Fjaka. Sezon na Chorwację
Aleksandra Wojtaszek
WYDAWNICTWO CZARNE
WOLOWIEC 2023
Autorka zdaje sobie sprawę, że nie ma łatwego zadania: przecież Polacy znają Chorwację doskonale, skoro byli już tam dwa razy na wakacjach. Gdy pisze o języku, zauważa zresztą tę trudność sama, z przekąsem konstatując, że „rzesze rodaków odwiedzających adriatyckie wybrzeże dziwią się, po co go studiować. Kava, pivo, vino – wszystko jest tak samo, wzruszają ramionami”.
Na szczęście ledwie dotknie kwestii turystyki, już ją porzuca, a o pięknie tego kraju wspomina tylko mimochodem. Choć nie może zignorować dalmatyńskiego stanu ducha i Jadranu, który szumi w chorwackiej duszy, to jednak im dalej autorka zapuszcza się w głąb Chorwacji, tym jest ciekawiej.

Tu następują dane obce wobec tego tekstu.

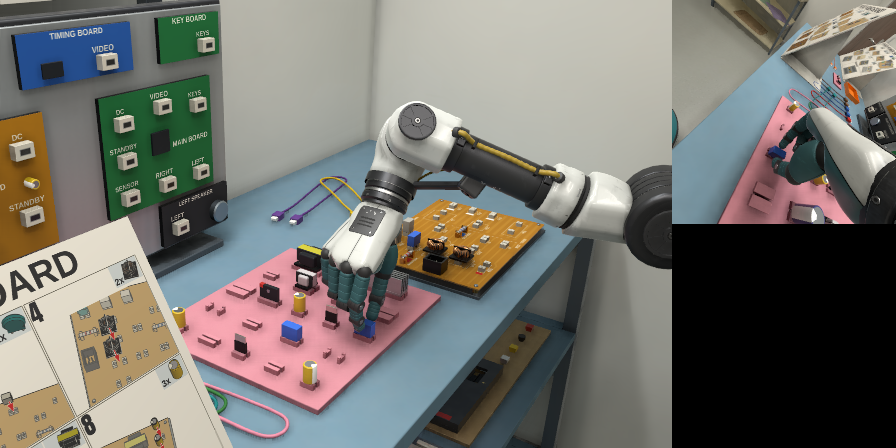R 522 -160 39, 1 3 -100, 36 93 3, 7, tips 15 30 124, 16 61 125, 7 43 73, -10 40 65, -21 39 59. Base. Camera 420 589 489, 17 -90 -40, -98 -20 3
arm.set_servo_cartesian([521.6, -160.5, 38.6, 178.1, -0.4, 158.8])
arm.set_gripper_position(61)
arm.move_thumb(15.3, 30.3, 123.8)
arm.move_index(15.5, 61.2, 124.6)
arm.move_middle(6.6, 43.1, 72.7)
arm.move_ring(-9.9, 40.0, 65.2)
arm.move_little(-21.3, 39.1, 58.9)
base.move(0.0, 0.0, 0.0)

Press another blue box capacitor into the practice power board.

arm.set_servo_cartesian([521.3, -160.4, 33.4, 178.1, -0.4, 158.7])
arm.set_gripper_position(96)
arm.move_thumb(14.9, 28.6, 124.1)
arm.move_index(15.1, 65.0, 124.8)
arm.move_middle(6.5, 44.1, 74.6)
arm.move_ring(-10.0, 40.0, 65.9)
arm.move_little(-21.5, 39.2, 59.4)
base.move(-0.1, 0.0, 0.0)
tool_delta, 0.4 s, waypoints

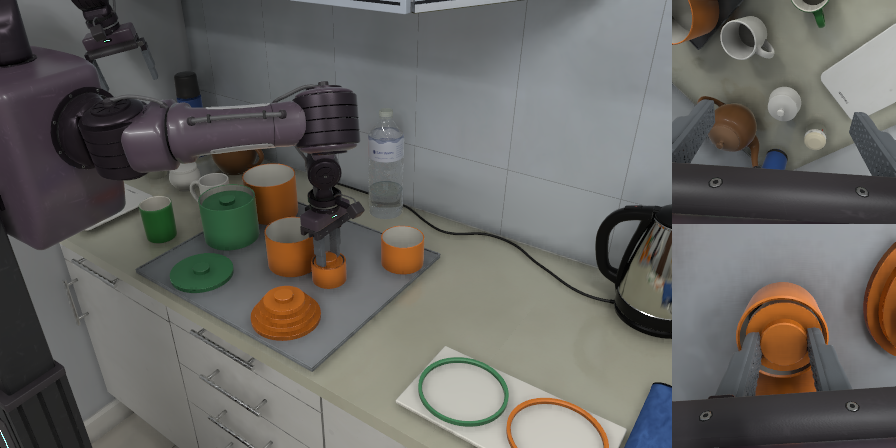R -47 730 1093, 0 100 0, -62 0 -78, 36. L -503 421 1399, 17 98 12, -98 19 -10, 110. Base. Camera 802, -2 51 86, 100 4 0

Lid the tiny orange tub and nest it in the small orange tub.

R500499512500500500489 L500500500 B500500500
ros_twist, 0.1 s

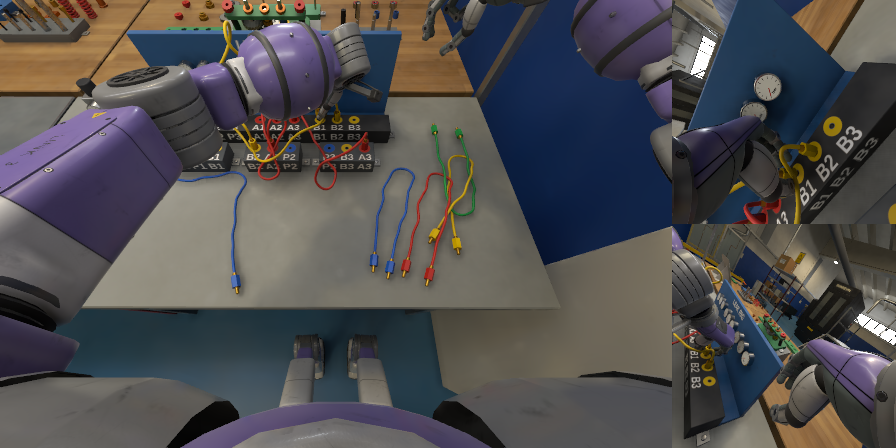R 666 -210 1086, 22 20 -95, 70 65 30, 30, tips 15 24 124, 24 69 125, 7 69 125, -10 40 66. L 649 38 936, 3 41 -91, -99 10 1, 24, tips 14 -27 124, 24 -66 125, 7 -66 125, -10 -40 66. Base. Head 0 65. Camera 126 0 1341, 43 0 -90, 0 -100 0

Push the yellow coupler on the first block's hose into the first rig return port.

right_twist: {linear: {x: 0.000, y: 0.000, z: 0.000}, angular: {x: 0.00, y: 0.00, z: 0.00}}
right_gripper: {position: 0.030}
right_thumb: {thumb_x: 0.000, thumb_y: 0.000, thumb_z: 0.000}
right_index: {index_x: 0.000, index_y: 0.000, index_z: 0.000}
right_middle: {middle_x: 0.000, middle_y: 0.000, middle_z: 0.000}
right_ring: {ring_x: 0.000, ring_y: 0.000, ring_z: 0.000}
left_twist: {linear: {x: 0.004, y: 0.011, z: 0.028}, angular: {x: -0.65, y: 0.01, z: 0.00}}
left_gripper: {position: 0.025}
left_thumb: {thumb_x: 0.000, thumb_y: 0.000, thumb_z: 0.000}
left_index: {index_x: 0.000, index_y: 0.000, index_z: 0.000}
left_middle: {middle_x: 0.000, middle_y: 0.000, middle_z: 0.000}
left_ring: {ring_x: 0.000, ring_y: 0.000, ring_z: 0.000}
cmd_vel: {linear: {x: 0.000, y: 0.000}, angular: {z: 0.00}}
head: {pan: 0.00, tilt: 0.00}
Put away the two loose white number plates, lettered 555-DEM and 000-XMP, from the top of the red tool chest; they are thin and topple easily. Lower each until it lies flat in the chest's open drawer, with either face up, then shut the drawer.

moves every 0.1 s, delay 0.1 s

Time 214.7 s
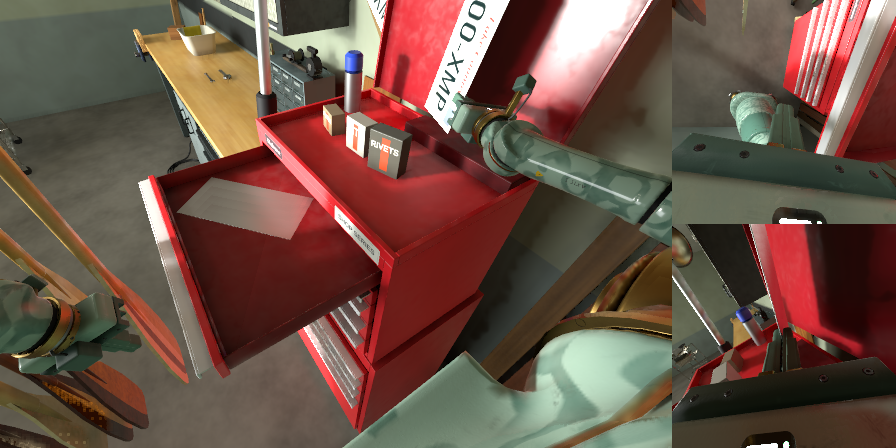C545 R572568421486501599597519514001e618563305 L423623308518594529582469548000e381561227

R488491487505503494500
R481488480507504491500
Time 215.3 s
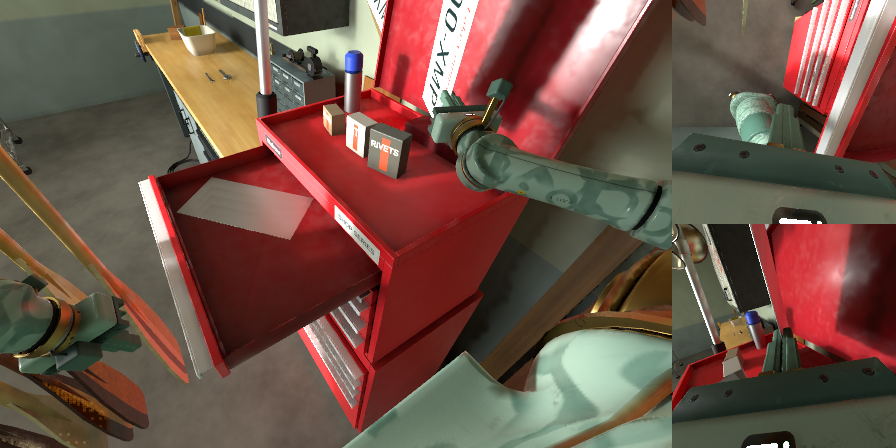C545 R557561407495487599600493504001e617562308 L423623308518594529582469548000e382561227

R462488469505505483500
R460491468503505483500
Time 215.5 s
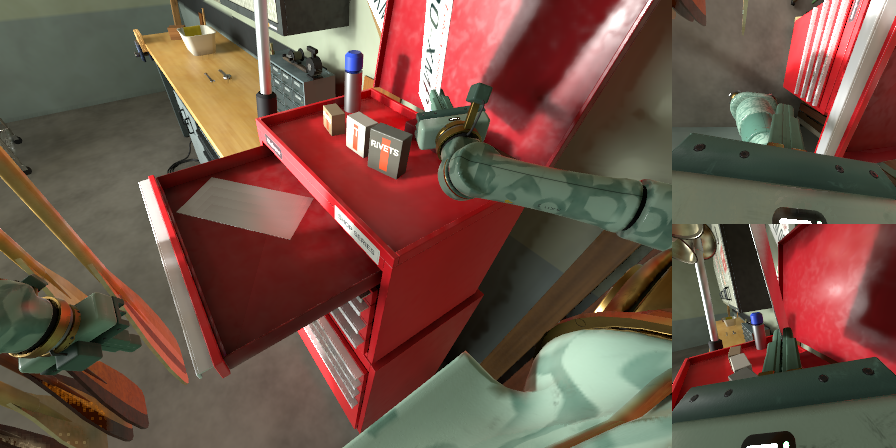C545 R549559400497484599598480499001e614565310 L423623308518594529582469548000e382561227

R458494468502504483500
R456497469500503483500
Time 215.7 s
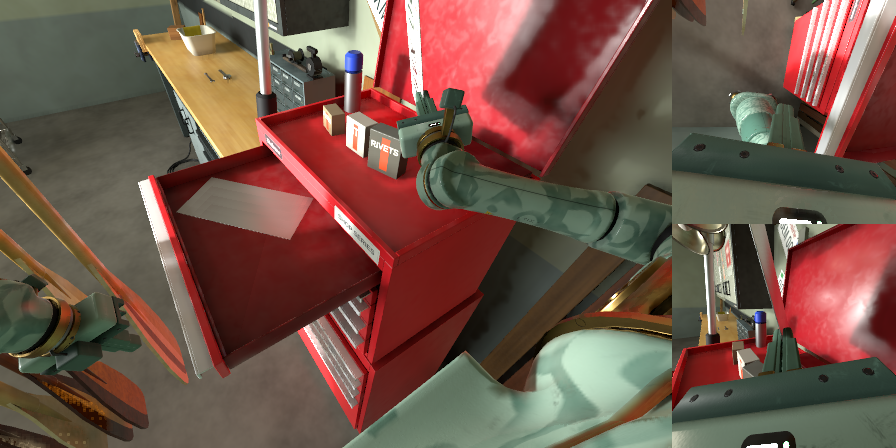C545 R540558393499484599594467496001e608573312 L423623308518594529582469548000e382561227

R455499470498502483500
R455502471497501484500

Pokazuje więc kraj od strony slawońskich pustkowi lub Zagrzebia, który jeszcze nie wie, czy ma być europejską metropolią, czy może prowincją, albo Kumrovca, gdzie mały Tito wygotował świńską głowę. Chodzi po miejscach, których turyści nie znają, a przede wszystkim rozmawia z ludźmi, z którymi turyści nigdy nie rozmawiają. Zdarza jej się co prawda zbłądzić, gdy nazbyt patetycznie zacytuje kogoś w stylu: „Jeśli chcesz się ogrzać, idź zawsze za starymi ludźmi, oni są jak jaszczurki”, ale generalnie dużo tu ciekawych bohaterów wybieranych po znajomości (co trzeba docenić, autorka jest bałkanistką i dzieli życie między Polskę i Chorwację od 11 lat), a nie zawsze z uwagi na ich popularność w lokalnych środowiskach.
Książka ma dwa oblicza. Reporterskie (scysja na Pagu, spotkania w Vukovarze, chłód na Hvarze) i analityczne, kiedy zagłębiamy się w historię, wojnę, konflikty etniczne, przemiany gospodarcze czy język. Lepsze pierwsze, ale drugie bardziej pouczające.